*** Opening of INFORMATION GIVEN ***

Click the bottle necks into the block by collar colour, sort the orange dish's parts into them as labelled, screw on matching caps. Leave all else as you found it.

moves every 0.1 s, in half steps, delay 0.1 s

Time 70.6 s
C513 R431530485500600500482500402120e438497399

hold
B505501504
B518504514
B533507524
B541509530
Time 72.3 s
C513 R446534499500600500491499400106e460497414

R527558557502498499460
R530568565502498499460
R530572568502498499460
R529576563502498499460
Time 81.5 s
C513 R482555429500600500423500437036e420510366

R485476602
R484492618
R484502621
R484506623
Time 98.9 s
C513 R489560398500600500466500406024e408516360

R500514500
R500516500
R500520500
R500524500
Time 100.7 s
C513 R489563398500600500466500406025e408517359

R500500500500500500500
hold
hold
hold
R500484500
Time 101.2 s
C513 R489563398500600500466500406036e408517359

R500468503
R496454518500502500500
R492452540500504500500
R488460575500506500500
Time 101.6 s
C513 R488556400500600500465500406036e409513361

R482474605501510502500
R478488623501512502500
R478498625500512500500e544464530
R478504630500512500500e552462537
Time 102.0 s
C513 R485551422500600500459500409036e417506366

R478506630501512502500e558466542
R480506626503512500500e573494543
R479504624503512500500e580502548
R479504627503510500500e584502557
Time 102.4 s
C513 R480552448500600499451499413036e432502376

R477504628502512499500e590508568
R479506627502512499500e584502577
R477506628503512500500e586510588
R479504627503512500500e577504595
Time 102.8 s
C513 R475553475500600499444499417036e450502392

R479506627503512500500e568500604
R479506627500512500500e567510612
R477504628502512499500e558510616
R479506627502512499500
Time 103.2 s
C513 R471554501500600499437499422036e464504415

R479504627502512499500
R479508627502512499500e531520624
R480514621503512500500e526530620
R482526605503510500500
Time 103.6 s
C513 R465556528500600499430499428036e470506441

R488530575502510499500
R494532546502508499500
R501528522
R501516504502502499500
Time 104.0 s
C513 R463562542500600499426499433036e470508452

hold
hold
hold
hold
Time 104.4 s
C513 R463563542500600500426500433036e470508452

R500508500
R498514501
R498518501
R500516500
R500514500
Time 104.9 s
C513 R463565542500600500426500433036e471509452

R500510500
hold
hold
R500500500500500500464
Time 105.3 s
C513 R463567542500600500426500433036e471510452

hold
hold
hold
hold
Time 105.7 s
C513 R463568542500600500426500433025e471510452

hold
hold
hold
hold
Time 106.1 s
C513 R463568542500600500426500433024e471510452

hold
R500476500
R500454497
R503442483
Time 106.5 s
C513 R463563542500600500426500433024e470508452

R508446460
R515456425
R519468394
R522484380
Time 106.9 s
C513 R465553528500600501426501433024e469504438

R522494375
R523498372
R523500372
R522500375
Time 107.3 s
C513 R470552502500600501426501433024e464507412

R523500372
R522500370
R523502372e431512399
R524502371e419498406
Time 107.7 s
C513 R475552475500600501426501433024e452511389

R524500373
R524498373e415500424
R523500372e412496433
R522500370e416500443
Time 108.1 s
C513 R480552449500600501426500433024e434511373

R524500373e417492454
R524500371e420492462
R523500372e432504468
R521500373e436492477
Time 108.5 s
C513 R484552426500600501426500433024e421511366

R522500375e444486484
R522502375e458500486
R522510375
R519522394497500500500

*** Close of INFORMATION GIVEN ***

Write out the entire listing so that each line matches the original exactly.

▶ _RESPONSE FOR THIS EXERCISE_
Click the bottle necks into the block by collar colour, sort the orange dish's parts into them as labelled, screw on matching caps. Leave all else as you found it.

moves every 0.1 s, in half steps, delay 0.1 s

Time 70.6 s
C513 R431530485500600500482500402120e438497399

hold
B505501504
B518504514
B533507524
B541509530
Time 72.3 s
C513 R446534499500600500491499400106e460497414

R527558557502498499460
R530568565502498499460
R530572568502498499460
R529576563502498499460
Time 81.5 s
C513 R482555429500600500423500437036e420510366

R485476602
R484492618
R484502621
R484506623
Time 98.9 s
C513 R489560398500600500466500406024e408516360

R500514500
R500516500
R500520500
R500524500
Time 100.7 s
C513 R489563398500600500466500406025e408517359

R500500500500500500500
hold
hold
hold
R500484500
Time 101.2 s
C513 R489563398500600500466500406036e408517359

R500468503
R496454518500502500500
R492452540500504500500
R488460575500506500500
Time 101.6 s
C513 R488556400500600500465500406036e409513361

R482474605501510502500
R478488623501512502500
R478498625500512500500e544464530
R478504630500512500500e552462537
Time 102.0 s
C513 R485551422500600500459500409036e417506366

R478506630501512502500e558466542
R480506626503512500500e573494543
R479504624503512500500e580502548
R479504627503510500500e584502557
Time 102.4 s
C513 R480552448500600499451499413036e432502376

R477504628502512499500e590508568
R479506627502512499500e584502577
R477506628503512500500e586510588
R479504627503512500500e577504595
Time 102.8 s
C513 R475553475500600499444499417036e450502392

R479506627503512500500e568500604
R479506627500512500500e567510612
R477504628502512499500e558510616
R479506627502512499500
Time 103.2 s
C513 R471554501500600499437499422036e464504415

R479504627502512499500
R479508627502512499500e531520624
R480514621503512500500e526530620
R482526605503510500500
Time 103.6 s
C513 R465556528500600499430499428036e470506441

R488530575502510499500
R494532546502508499500
R501528522
R501516504502502499500
Time 104.0 s
C513 R463562542500600499426499433036e470508452

hold
hold
hold
hold
Time 104.4 s
C513 R463563542500600500426500433036e470508452

R500508500
R498514501
R498518501
R500516500
R500514500
Time 104.9 s
C513 R463565542500600500426500433036e471509452

R500510500
hold
hold
R500500500500500500464
Time 105.3 s
C513 R463567542500600500426500433036e471510452

hold
hold
hold
hold
Time 105.7 s
C513 R463568542500600500426500433025e471510452

hold
hold
hold
hold
Time 106.1 s
C513 R463568542500600500426500433024e471510452

hold
R500476500
R500454497
R503442483
Time 106.5 s
C513 R463563542500600500426500433024e470508452

R508446460
R515456425
R519468394
R522484380
Time 106.9 s
C513 R465553528500600501426501433024e469504438

R522494375
R523498372
R523500372
R522500375
Time 107.3 s
C513 R470552502500600501426501433024e464507412

R523500372
R522500370
R523502372e431512399
R524502371e419498406
Time 107.7 s
C513 R475552475500600501426501433024e452511389

R524500373
R524498373e415500424
R523500372e412496433
R522500370e416500443
Time 108.1 s
C513 R480552449500600501426500433024e434511373

R524500373e417492454
R524500371e420492462
R523500372e432504468
R521500373e436492477
Time 108.5 s
C513 R484552426500600501426500433024e421511366

R522500375e444486484
R522502375e458500486
R522510375
R519522394497500500500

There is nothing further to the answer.